The Spanish military program behind it

The system is not a speculative showpiece. Indra presents it as part of the Special Deployable Electronic Warfare Modernization Program for the Spanish Army and Navy, an effort Indra leads. That places the tethered drone inside a funded national modernization line aimed at fielding deployable EW capability across services, and positions Indra — in its own framing — as a benchmark in lightweight electronic warfare within Europe.

Designed around Ukraine's lessons

The clearest signal of intent comes from Indra's own head of Business Development for Land Electronic Warfare, Belinda Misiego. The lessons of the war in Ukraine, she said, have transformed the needs of the armed forces, which now demand much lighter electronic warfare systems conceived to operate decentrally.

That sentence is the design brief in miniature. The fighting in Ukraine has been, among other things, a relentless electronic-warfare contest fought at the small-unit level — saturated with cheap drones, contested radio links, and the constant danger that a powerful, conspicuous emitter becomes a target. The traditional answer to EW — large, centralized, high-power systems — is poorly suited to that environment. Big nodes are easy to find and easy to kill, and centralized architectures are brittle when communications are contested.

A lightweight sensor that can be flown on a tether, broken down onto a tripod, or stuffed into a backpack — and pushed out to dispersed units rather than concentrated at a headquarters — is the structural opposite of that older model. Decentralized and mobile, it spreads the capability across the force instead of betting it all on a few large platforms.

Why It Matters

Electronic warfare has quietly become one of the decisive arenas of modern ground combat, and the war in Ukraine has rewritten the requirements in real time. The premium now is on systems that are light, mobile, survivable and distributed — sensors that can be everywhere a small unit goes rather than parked at a command post. Indra's tethered drone is a concrete attempt to meet that demand: it takes a proven physics advantage (height equals range for line-of-sight RF) and packages it as a relocatable, modular node that can detect enemy voice nets and drone-control links across tens of kilometers, then uses a cognitive platform to fuse and even translate what it hears in real time.
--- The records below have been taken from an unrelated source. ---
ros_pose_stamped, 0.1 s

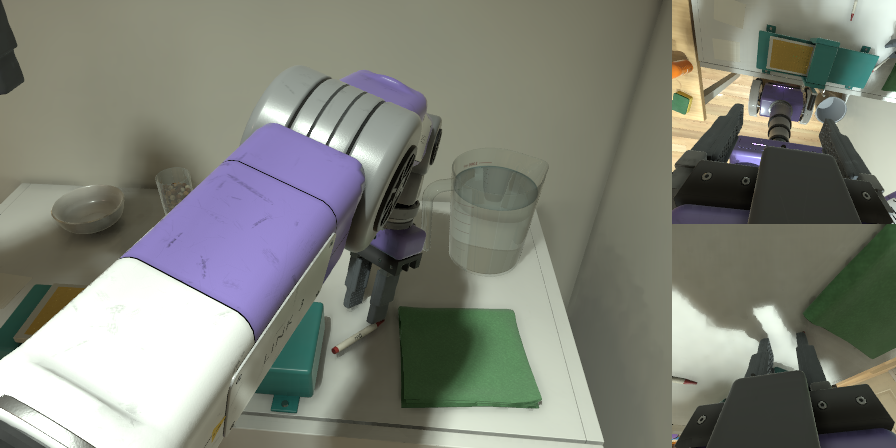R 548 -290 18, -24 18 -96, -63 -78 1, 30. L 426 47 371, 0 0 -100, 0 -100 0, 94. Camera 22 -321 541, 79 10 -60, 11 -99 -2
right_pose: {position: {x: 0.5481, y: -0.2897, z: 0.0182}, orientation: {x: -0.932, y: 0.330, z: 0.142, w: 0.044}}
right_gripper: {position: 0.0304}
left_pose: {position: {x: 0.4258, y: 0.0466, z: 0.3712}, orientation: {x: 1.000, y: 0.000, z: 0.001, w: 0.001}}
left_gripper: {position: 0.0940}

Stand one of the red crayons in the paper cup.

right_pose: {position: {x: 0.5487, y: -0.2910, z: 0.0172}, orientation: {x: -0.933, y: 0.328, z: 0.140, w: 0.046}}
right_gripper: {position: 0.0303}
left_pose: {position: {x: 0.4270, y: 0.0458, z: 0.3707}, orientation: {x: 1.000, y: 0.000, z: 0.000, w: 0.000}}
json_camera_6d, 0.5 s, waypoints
For drone and UAS observers, the system is also a reminder that uncrewed aircraft are increasingly valued not only as strike or reconnaissance platforms but as elevated infrastructure — flying masts that carry whatever payload the mission needs. Tethering trades altitude ceiling and free flight for endurance, power and a jam-resistant data path, which is exactly the bargain an EW sensor wants. And the fact that this capability is embedded in a funded Spanish Army and Navy modernization program, with parallel UGV and light-vehicle variants in development, suggests Europe's defense industry is moving past lessons-learned briefings and into procurement. The signals war is going lighter, lower to the ground, and more distributed — and the hardware is starting to follow.